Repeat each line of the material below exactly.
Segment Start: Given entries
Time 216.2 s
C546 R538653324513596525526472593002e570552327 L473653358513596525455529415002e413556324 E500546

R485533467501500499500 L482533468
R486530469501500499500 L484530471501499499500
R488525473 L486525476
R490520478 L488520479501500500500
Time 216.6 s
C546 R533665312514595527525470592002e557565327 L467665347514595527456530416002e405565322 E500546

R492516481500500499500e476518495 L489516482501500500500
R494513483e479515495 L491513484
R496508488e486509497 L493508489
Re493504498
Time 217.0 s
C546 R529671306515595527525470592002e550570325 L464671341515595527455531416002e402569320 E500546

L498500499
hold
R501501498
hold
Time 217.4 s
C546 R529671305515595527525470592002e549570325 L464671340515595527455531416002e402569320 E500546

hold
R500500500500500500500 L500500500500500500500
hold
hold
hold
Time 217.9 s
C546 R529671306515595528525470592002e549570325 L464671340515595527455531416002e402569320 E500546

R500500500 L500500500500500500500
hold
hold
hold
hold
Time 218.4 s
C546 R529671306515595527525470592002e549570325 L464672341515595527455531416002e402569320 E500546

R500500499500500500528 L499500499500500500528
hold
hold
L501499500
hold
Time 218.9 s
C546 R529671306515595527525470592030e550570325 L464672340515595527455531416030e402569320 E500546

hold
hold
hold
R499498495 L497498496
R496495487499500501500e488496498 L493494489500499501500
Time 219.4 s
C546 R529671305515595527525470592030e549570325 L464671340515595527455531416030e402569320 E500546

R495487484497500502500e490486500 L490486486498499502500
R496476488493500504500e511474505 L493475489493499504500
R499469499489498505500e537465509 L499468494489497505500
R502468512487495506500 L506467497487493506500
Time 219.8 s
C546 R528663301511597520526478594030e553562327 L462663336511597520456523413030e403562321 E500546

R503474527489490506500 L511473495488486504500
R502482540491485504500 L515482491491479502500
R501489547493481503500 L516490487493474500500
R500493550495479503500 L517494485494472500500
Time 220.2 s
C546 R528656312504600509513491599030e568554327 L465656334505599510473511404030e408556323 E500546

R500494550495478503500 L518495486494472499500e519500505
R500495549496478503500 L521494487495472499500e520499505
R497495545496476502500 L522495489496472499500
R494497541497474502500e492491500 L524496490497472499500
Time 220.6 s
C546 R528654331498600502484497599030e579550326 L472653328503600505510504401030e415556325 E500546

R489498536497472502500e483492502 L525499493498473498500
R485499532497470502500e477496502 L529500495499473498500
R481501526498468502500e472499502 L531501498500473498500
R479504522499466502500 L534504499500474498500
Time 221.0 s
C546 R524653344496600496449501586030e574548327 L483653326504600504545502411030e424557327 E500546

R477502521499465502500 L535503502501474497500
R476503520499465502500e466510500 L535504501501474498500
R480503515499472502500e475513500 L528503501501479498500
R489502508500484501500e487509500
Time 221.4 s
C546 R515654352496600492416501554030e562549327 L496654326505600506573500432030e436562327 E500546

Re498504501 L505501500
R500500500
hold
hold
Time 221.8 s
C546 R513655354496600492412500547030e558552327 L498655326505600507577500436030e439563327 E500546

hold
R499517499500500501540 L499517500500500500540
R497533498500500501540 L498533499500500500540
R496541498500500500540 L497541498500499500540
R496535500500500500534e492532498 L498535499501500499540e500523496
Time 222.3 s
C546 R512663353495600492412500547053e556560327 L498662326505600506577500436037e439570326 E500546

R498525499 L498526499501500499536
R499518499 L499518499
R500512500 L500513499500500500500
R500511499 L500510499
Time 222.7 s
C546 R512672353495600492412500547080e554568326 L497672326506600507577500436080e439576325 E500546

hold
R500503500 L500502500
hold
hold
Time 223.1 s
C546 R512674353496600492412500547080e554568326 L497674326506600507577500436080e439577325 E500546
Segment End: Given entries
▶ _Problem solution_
Time 216.2 s
C546 R538653324513596525526472593002e570552327 L473653358513596525455529415002e413556324 E500546

R485533467501500499500 L482533468
R486530469501500499500 L484530471501499499500
R488525473 L486525476
R490520478 L488520479501500500500
Time 216.6 s
C546 R533665312514595527525470592002e557565327 L467665347514595527456530416002e405565322 E500546

R492516481500500499500e476518495 L489516482501500500500
R494513483e479515495 L491513484
R496508488e486509497 L493508489
Re493504498
Time 217.0 s
C546 R529671306515595527525470592002e550570325 L464671341515595527455531416002e402569320 E500546

L498500499
hold
R501501498
hold
Time 217.4 s
C546 R529671305515595527525470592002e549570325 L464671340515595527455531416002e402569320 E500546

hold
R500500500500500500500 L500500500500500500500
hold
hold
hold
Time 217.9 s
C546 R529671306515595528525470592002e549570325 L464671340515595527455531416002e402569320 E500546

R500500500 L500500500500500500500
hold
hold
hold
hold
Time 218.4 s
C546 R529671306515595527525470592002e549570325 L464672341515595527455531416002e402569320 E500546

R500500499500500500528 L499500499500500500528
hold
hold
L501499500
hold
Time 218.9 s
C546 R529671306515595527525470592030e550570325 L464672340515595527455531416030e402569320 E500546

hold
hold
hold
R499498495 L497498496
R496495487499500501500e488496498 L493494489500499501500
Time 219.4 s
C546 R529671305515595527525470592030e549570325 L464671340515595527455531416030e402569320 E500546

R495487484497500502500e490486500 L490486486498499502500
R496476488493500504500e511474505 L493475489493499504500
R499469499489498505500e537465509 L499468494489497505500
R502468512487495506500 L506467497487493506500
Time 219.8 s
C546 R528663301511597520526478594030e553562327 L462663336511597520456523413030e403562321 E500546

R503474527489490506500 L511473495488486504500
R502482540491485504500 L515482491491479502500
R501489547493481503500 L516490487493474500500
R500493550495479503500 L517494485494472500500
Time 220.2 s
C546 R528656312504600509513491599030e568554327 L465656334505599510473511404030e408556323 E500546

R500494550495478503500 L518495486494472499500e519500505
R500495549496478503500 L521494487495472499500e520499505
R497495545496476502500 L522495489496472499500
R494497541497474502500e492491500 L524496490497472499500
Time 220.6 s
C546 R528654331498600502484497599030e579550326 L472653328503600505510504401030e415556325 E500546

R489498536497472502500e483492502 L525499493498473498500
R485499532497470502500e477496502 L529500495499473498500
R481501526498468502500e472499502 L531501498500473498500
R479504522499466502500 L534504499500474498500
Time 221.0 s
C546 R524653344496600496449501586030e574548327 L483653326504600504545502411030e424557327 E500546

R477502521499465502500 L535503502501474497500
R476503520499465502500e466510500 L535504501501474498500
R480503515499472502500e475513500 L528503501501479498500
R489502508500484501500e487509500
Time 221.4 s
C546 R515654352496600492416501554030e562549327 L496654326505600506573500432030e436562327 E500546

Re498504501 L505501500
R500500500
hold
hold
Time 221.8 s
C546 R513655354496600492412500547030e558552327 L498655326505600507577500436030e439563327 E500546

hold
R499517499500500501540 L499517500500500500540
R497533498500500501540 L498533499500500500540
R496541498500500500540 L497541498500499500540
R496535500500500500534e492532498 L498535499501500499540e500523496
Time 222.3 s
C546 R512663353495600492412500547053e556560327 L498662326505600506577500436037e439570326 E500546

R498525499 L498526499501500499536
R499518499 L499518499
R500512500 L500513499500500500500
R500511499 L500510499
Time 222.7 s
C546 R512672353495600492412500547080e554568326 L497672326506600507577500436080e439576325 E500546

hold
R500503500 L500502500
hold
hold
Time 223.1 s
C546 R512674353496600492412500547080e554568326 L497674326506600507577500436080e439577325 E500546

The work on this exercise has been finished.